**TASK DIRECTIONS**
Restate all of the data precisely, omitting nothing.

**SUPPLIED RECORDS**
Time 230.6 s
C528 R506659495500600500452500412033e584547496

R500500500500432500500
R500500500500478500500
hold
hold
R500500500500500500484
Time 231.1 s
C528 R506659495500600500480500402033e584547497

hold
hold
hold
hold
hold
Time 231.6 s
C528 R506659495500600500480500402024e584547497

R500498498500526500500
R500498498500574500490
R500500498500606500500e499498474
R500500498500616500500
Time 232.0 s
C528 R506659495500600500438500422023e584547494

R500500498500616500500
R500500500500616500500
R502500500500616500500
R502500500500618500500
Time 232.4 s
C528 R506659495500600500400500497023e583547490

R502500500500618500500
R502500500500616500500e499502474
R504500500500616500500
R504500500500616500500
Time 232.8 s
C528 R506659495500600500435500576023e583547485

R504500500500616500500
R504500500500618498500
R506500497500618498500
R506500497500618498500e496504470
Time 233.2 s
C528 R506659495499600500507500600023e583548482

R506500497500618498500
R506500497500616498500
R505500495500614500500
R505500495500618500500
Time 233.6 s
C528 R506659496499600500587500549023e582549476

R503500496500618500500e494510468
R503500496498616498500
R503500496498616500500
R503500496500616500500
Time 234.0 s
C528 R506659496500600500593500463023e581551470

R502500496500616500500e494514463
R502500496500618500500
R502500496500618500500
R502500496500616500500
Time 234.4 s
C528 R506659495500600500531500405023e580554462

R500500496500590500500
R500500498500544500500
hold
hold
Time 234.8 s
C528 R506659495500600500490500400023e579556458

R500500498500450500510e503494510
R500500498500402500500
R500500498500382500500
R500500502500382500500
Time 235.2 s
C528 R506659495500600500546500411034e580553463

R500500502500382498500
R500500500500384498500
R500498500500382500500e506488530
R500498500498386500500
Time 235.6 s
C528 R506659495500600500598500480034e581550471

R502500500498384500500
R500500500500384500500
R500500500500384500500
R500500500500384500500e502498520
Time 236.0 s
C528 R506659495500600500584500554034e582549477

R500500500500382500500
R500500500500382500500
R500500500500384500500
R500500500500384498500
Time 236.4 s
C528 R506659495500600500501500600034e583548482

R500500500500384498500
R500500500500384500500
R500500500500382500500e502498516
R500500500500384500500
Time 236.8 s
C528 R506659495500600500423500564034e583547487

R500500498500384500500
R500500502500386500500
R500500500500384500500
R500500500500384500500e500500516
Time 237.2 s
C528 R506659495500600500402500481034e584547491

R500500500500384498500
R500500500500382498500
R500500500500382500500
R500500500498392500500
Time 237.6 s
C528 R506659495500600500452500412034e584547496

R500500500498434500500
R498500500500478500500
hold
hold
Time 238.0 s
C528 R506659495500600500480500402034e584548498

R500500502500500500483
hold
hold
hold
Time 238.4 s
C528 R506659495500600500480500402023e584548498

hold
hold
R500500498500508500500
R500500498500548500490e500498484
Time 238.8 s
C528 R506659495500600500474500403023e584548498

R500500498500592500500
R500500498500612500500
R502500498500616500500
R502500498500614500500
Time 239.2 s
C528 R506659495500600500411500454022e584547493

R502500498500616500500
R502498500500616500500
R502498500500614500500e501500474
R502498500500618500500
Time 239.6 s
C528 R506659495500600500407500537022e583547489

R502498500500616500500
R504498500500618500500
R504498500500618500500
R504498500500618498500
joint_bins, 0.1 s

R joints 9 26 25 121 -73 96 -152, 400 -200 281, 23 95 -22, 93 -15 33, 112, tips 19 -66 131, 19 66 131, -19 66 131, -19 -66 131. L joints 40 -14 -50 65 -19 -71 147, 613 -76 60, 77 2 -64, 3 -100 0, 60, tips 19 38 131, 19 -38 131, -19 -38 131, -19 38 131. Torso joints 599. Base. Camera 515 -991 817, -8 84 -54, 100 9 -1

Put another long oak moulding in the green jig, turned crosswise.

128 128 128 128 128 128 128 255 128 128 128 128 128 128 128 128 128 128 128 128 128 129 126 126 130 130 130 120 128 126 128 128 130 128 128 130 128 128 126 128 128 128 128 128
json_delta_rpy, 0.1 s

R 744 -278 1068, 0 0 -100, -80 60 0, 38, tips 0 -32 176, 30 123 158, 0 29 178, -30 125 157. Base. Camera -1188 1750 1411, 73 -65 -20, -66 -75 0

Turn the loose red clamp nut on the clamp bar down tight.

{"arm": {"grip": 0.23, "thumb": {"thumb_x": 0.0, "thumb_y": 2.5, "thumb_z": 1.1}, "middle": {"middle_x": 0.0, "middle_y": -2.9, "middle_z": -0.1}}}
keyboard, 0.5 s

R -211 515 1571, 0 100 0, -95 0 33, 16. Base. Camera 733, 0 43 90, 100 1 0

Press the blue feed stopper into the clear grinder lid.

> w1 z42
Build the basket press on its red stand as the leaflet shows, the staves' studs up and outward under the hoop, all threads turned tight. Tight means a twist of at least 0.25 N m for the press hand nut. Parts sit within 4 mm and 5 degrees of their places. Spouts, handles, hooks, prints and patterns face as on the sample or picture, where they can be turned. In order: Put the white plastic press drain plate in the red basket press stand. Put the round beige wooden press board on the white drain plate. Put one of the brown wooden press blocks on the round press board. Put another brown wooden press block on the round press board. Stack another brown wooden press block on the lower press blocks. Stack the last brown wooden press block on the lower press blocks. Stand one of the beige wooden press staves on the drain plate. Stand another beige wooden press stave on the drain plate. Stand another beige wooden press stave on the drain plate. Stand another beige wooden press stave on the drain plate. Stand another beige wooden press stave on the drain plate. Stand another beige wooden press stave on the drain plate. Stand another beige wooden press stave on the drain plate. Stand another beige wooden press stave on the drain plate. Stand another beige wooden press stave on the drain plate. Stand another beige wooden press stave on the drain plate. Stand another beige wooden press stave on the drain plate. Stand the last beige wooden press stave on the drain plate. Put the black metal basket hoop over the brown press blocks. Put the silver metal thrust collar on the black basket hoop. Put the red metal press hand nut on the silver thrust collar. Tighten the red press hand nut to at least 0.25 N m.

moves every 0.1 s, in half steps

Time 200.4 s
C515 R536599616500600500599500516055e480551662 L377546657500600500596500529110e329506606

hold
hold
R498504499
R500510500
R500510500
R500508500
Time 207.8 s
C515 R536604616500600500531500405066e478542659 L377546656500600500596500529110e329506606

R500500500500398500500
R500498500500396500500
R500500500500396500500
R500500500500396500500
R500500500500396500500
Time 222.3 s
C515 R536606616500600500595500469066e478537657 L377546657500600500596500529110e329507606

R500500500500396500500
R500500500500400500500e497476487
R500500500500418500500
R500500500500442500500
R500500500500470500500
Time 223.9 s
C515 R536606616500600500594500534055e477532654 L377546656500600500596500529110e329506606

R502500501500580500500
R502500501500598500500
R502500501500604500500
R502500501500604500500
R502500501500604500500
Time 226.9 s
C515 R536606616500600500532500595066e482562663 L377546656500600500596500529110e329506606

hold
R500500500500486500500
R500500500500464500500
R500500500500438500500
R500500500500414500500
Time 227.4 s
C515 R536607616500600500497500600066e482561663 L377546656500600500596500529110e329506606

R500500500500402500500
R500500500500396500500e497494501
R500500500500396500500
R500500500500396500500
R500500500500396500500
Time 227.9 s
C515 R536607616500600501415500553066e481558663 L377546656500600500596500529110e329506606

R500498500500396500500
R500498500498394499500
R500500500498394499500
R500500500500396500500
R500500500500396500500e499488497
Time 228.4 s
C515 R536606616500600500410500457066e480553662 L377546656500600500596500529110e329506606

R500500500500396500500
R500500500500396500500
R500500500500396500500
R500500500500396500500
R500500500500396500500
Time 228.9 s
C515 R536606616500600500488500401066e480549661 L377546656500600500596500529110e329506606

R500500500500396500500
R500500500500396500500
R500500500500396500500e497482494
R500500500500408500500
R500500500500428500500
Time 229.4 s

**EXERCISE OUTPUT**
Time 230.6 s
C528 R506659495500600500452500412033e584547496

R500500500500432500500
R500500500500478500500
hold
hold
R500500500500500500484
Time 231.1 s
C528 R506659495500600500480500402033e584547497

hold
hold
hold
hold
hold
Time 231.6 s
C528 R506659495500600500480500402024e584547497

R500498498500526500500
R500498498500574500490
R500500498500606500500e499498474
R500500498500616500500
Time 232.0 s
C528 R506659495500600500438500422023e584547494

R500500498500616500500
R500500500500616500500
R502500500500616500500
R502500500500618500500
Time 232.4 s
C528 R506659495500600500400500497023e583547490

R502500500500618500500
R502500500500616500500e499502474
R504500500500616500500
R504500500500616500500
Time 232.8 s
C528 R506659495500600500435500576023e583547485

R504500500500616500500
R504500500500618498500
R506500497500618498500
R506500497500618498500e496504470
Time 233.2 s
C528 R506659495499600500507500600023e583548482

R506500497500618498500
R506500497500616498500
R505500495500614500500
R505500495500618500500
Time 233.6 s
C528 R506659496499600500587500549023e582549476

R503500496500618500500e494510468
R503500496498616498500
R503500496498616500500
R503500496500616500500
Time 234.0 s
C528 R506659496500600500593500463023e581551470

R502500496500616500500e494514463
R502500496500618500500
R502500496500618500500
R502500496500616500500
Time 234.4 s
C528 R506659495500600500531500405023e580554462

R500500496500590500500
R500500498500544500500
hold
hold
Time 234.8 s
C528 R506659495500600500490500400023e579556458

R500500498500450500510e503494510
R500500498500402500500
R500500498500382500500
R500500502500382500500
Time 235.2 s
C528 R506659495500600500546500411034e580553463

R500500502500382498500
R500500500500384498500
R500498500500382500500e506488530
R500498500498386500500
Time 235.6 s
C528 R506659495500600500598500480034e581550471

R502500500498384500500
R500500500500384500500
R500500500500384500500
R500500500500384500500e502498520
Time 236.0 s
C528 R506659495500600500584500554034e582549477

R500500500500382500500
R500500500500382500500
R500500500500384500500
R500500500500384498500
Time 236.4 s
C528 R506659495500600500501500600034e583548482

R500500500500384498500
R500500500500384500500
R500500500500382500500e502498516
R500500500500384500500
Time 236.8 s
C528 R506659495500600500423500564034e583547487

R500500498500384500500
R500500502500386500500
R500500500500384500500
R500500500500384500500e500500516
Time 237.2 s
C528 R506659495500600500402500481034e584547491

R500500500500384498500
R500500500500382498500
R500500500500382500500
R500500500498392500500
Time 237.6 s
C528 R506659495500600500452500412034e584547496

R500500500498434500500
R498500500500478500500
hold
hold
Time 238.0 s
C528 R506659495500600500480500402034e584548498

R500500502500500500483
hold
hold
hold
Time 238.4 s
C528 R506659495500600500480500402023e584548498

hold
hold
R500500498500508500500
R500500498500548500490e500498484
Time 238.8 s
C528 R506659495500600500474500403023e584548498

R500500498500592500500
R500500498500612500500
R502500498500616500500
R502500498500614500500
Time 239.2 s
C528 R506659495500600500411500454022e584547493

R502500498500616500500
R502498500500616500500
R502498500500614500500e501500474
R502498500500618500500
Time 239.6 s
C528 R506659495500600500407500537022e583547489

R502498500500616500500
R504498500500618500500
R504498500500618500500
R504498500500618498500
joint_bins, 0.1 s

R joints 9 26 25 121 -73 96 -152, 400 -200 281, 23 95 -22, 93 -15 33, 112, tips 19 -66 131, 19 66 131, -19 66 131, -19 -66 131. L joints 40 -14 -50 65 -19 -71 147, 613 -76 60, 77 2 -64, 3 -100 0, 60, tips 19 38 131, 19 -38 131, -19 -38 131, -19 38 131. Torso joints 599. Base. Camera 515 -991 817, -8 84 -54, 100 9 -1

Put another long oak moulding in the green jig, turned crosswise.

128 128 128 128 128 128 128 255 128 128 128 128 128 128 128 128 128 128 128 128 128 129 126 126 130 130 130 120 128 126 128 128 130 128 128 130 128 128 126 128 128 128 128 128
json_delta_rpy, 0.1 s

R 744 -278 1068, 0 0 -100, -80 60 0, 38, tips 0 -32 176, 30 123 158, 0 29 178, -30 125 157. Base. Camera -1188 1750 1411, 73 -65 -20, -66 -75 0

Turn the loose red clamp nut on the clamp bar down tight.

{"arm": {"grip": 0.23, "thumb": {"thumb_x": 0.0, "thumb_y": 2.5, "thumb_z": 1.1}, "middle": {"middle_x": 0.0, "middle_y": -2.9, "middle_z": -0.1}}}
keyboard, 0.5 s

R -211 515 1571, 0 100 0, -95 0 33, 16. Base. Camera 733, 0 43 90, 100 1 0

Press the blue feed stopper into the clear grinder lid.

> w1 z42
Build the basket press on its red stand as the leaflet shows, the staves' studs up and outward under the hoop, all threads turned tight. Tight means a twist of at least 0.25 N m for the press hand nut. Parts sit within 4 mm and 5 degrees of their places. Spouts, handles, hooks, prints and patterns face as on the sample or picture, where they can be turned. In order: Put the white plastic press drain plate in the red basket press stand. Put the round beige wooden press board on the white drain plate. Put one of the brown wooden press blocks on the round press board. Put another brown wooden press block on the round press board. Stack another brown wooden press block on the lower press blocks. Stack the last brown wooden press block on the lower press blocks. Stand one of the beige wooden press staves on the drain plate. Stand another beige wooden press stave on the drain plate. Stand another beige wooden press stave on the drain plate. Stand another beige wooden press stave on the drain plate. Stand another beige wooden press stave on the drain plate. Stand another beige wooden press stave on the drain plate. Stand another beige wooden press stave on the drain plate. Stand another beige wooden press stave on the drain plate. Stand another beige wooden press stave on the drain plate. Stand another beige wooden press stave on the drain plate. Stand another beige wooden press stave on the drain plate. Stand the last beige wooden press stave on the drain plate. Put the black metal basket hoop over the brown press blocks. Put the silver metal thrust collar on the black basket hoop. Put the red metal press hand nut on the silver thrust collar. Tighten the red press hand nut to at least 0.25 N m.

moves every 0.1 s, in half steps

Time 200.4 s
C515 R536599616500600500599500516055e480551662 L377546657500600500596500529110e329506606

hold
hold
R498504499
R500510500
R500510500
R500508500
Time 207.8 s
C515 R536604616500600500531500405066e478542659 L377546656500600500596500529110e329506606

R500500500500398500500
R500498500500396500500
R500500500500396500500
R500500500500396500500
R500500500500396500500
Time 222.3 s
C515 R536606616500600500595500469066e478537657 L377546657500600500596500529110e329507606

R500500500500396500500
R500500500500400500500e497476487
R500500500500418500500
R500500500500442500500
R500500500500470500500
Time 223.9 s
C515 R536606616500600500594500534055e477532654 L377546656500600500596500529110e329506606

R502500501500580500500
R502500501500598500500
R502500501500604500500
R502500501500604500500
R502500501500604500500
Time 226.9 s
C515 R536606616500600500532500595066e482562663 L377546656500600500596500529110e329506606

hold
R500500500500486500500
R500500500500464500500
R500500500500438500500
R500500500500414500500
Time 227.4 s
C515 R536607616500600500497500600066e482561663 L377546656500600500596500529110e329506606

R500500500500402500500
R500500500500396500500e497494501
R500500500500396500500
R500500500500396500500
R500500500500396500500
Time 227.9 s
C515 R536607616500600501415500553066e481558663 L377546656500600500596500529110e329506606

R500498500500396500500
R500498500498394499500
R500500500498394499500
R500500500500396500500
R500500500500396500500e499488497
Time 228.4 s
C515 R536606616500600500410500457066e480553662 L377546656500600500596500529110e329506606

R500500500500396500500
R500500500500396500500
R500500500500396500500
R500500500500396500500
R500500500500396500500
Time 228.9 s
C515 R536606616500600500488500401066e480549661 L377546656500600500596500529110e329506606

R500500500500396500500
R500500500500396500500
R500500500500396500500e497482494
R500500500500408500500
R500500500500428500500
Time 229.4 s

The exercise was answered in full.